Let $$\varphi' : L_{p}(\mu', X)^* \to L_{q} (\mu', X^*)$$ be the canonical isometric isomorphism, i.e., $$K (f) = \int_\Omega \langle \varphi'(K), f \rangle \mathrm d \mu' \quad \forall K \in L_{p}(\mu', X)^*, \forall f \in L_{p}(\mu', X).$$

Then we have

Lemma Let $$N \in \Sigma$$ and $$K \in L_{p}(\mu', X)^*$$ such that $$K(f1_N)=0$$ for all $$f \in L_{p}(\mu', X)$$. Then $$\varphi'(K)=0$$ on $$N$$.
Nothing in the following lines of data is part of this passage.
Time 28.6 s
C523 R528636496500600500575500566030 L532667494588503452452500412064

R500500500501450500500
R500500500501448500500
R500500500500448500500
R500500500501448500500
We define $$H' ,H'_m \in L_{p}(\mu', X)^*$$ by $$H' (f) := H (f 1_{\Omega'}) \quad H'_m (f) := H (f 1_{\Omega_m}) \quad \forall f \in L_{p}(\mu', X).$$

Then $$H' = \sum_{m=1}^M H'_m$$. Also, $$\| H'\|_{L_{p}(\mu', X)^*} \le \|H\|_{L_{p}(\mu, X)^*} \quad \text{and} \quad \|H'_m\|_{L_{p}(\mu', X)^*} = \|H_m\|_{L_{p}(\mu_m, X)^*}.$$

By our Lemma, the supports of $$\{\varphi'(H'_m)\}_{m=1}^M$$ are pairwise disjoint and thus justifies $$(\star)$$ below. We have \begin{align} \sum_{m=1}^M \|H_m\|^q_{L_{p}(\mu_m, X)^*} &= \sum_{m=1}^M \|H'_m\|^q_{L_{p}(\mu', X)^*} \\ &= \sum_{m=1}^M \|\varphi'(H'_m) \|^q_{L_{q}(\mu', X^*)} \\ &\overset{(\star)}{=} \bigg \| \sum_{m=1}^M \varphi' (H'_m) \bigg \|^q_{L_{q}(\mu', X^*)} \\ &= \bigg \| \varphi'\bigg (\sum_{m=1}^MH'_m \bigg) \bigg \|^q_{L_{q}(\mu', X^*)} \\ &= \bigg \|\sum_{m=1}^MH'_m \bigg\|^q_{L_{p}(\mu', X)^*} \\ &= \| H'\|^q_{L_{p}(\mu', X)^*} \\ &\le \|H\|^q_{L_{p}(\mu, X)^*}. \end{align}

This completes the proof.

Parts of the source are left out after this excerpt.